Besides missing his family, Thurman wasn’t having any fun – and it’s fun that is the main export product of just about every virtual world.

Economic analyses often view virtual worlds through a set of blinders that discount anything but traditional economic motives – that is, the theory that the people involved in an economy are always trying to maximize various types of personal gain. The problem with this theory as it’s been applied is that it’s singularly incapable of measuring many types of gain. It easily explains why people compare price versus quality before they buy, but it’s not as good at explaining why you might blow a hundred dollars on a nice drawing by a local artist, say, even though you know he’s never going to be the next Andy Warhol. It’s also not very good at explaining why people spend money to have fun.

One of the staunchest defenders of virtual world fun is economist Edward Castronova of the University of Indiana, who specializes in the study of virtual economics. When you buy his forthcoming book, Synthetic Worlds: The Business and Culture of Online Games (which you will do if you’re more than casually interested in MMOGs, since it’s an important piece of work), you’ll be able to read about just how important Castronova thinks it is that we preserve entertainment in game worlds – and I agree with him. But economics may not be the best measure of what’s fun in a game. By the same token, and more importantly for the future of the virtual import-export business, non-game worlds like Second Life may need to find a different economic model than the game world paradigm they currently operate on.

Castronova’s view of virtual worlds is, not unexpectedly, deeply that of an economist. Few of the elements of virtual worlds have value – whether in terms of economics or of fun – except in relation to something else. That’s all well and good; economics, as Castronova reminds us, is the study of choice under conditions of scarcity. Without two or more things to choose between, there’s not much for economics to grab onto.

But Castronova’s analysis leads him into some surprisingly dark corners. At several points in the book, for instance, he posits a scenario in which a virtual existence could become more fulfilling and attractive than any that the physical world can provide. Some might maintain that this is already the case: most hardcore MMOG-heads would no doubt rather spend their time hacking orcs than slinging hash. And if they can earn a living while they’re doing it, so much the better.

That’s a chilling vision of the future, if you ask me. The physical world will always offer things the virtual world will never be able to; at a minimum these include food, air, water and shelter. Now imagine an existence in which that’s more or less all you get out of the real world, and most of your deeper satisfactions come from cyberspace. That’s a picture of a desperately impoverished physical world. It probably won’t come to pass, but it’s worth keeping in mind. There is always the danger that we will eventually move too far into virtual worlds. If we turn our backs on the real world, it can only hasten the arrival of a scenario like the one Castronova imagines.

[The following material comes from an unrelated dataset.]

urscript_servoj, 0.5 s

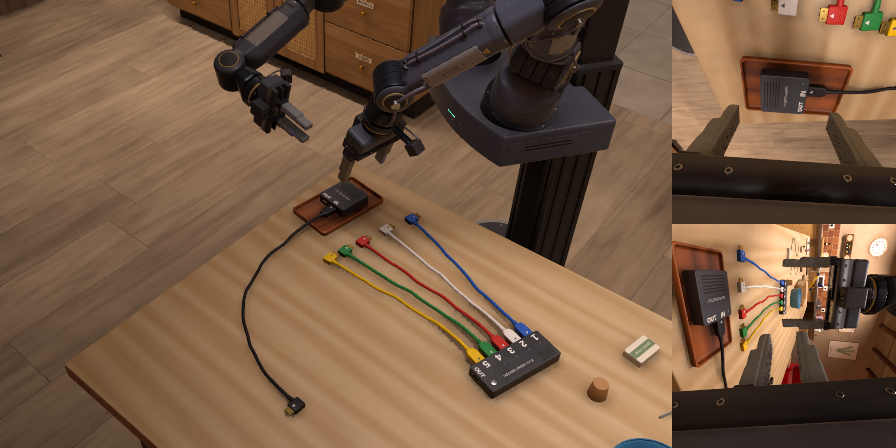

In the near term, of course, there’s little danger. In fact, game worlds will probably never provide the conditions in which even making a living is more fun in cyberspace than in meatspace. For a small fraction of gamers, this may be possible. But for game worlds to provide even a subsistence wage for a large number of people at once, they would have to steer themselves away from an economy of fun and toward one that more closely resembles the real world economy that we’re contemplating getting away from in the first place. Game worlds would have to become work – at which point people would start looking for their fun somewhere else.

For some, game worlds are already work. Back to China, where one gold-farm worker profiled in a recent article earns $150 a month for overseeing a macro bot in Lineage II. Not a lot of money by Western standards, but according to World Bank figures, it’s about 60 percent more than the average monthly wage in China, equivalent to a worker in the U.S. earning almost $4,300 a month instead of the national average of just over $2,675. Is he having fun? I don’t think so. According to the article, he puts in 12-hour days during which the most creative activity he gets up to is dodging GMs and angry players.

Fun and profitability are not necessarily mutually exclusive. But the real world hasn’t yet found an equilibirum point at which most people love the things that earn them money. Game worlds may offer a larger set of narratives than you can find in the real world, but they support only a smaller set of real activities. There’s no reason to think that game worlds will be able to solve the work satisfaction problem anytime soon, if at all.

Game worlds will never really be fit places to hold a job. But far more potential lies in non-game online worlds like Second Life. Even here, though, we’ve only just begun to scratch the surface. Stories of virtual land barons earning six-figure incomes may raise eyebrows among non-gamers and even get gamers scratching their chins, but from a different point of view, such tales illustrate not how much potential there is in Second Life (the only VW that currently matters in this regard), but how poorly virtual worlds are living up to that potential.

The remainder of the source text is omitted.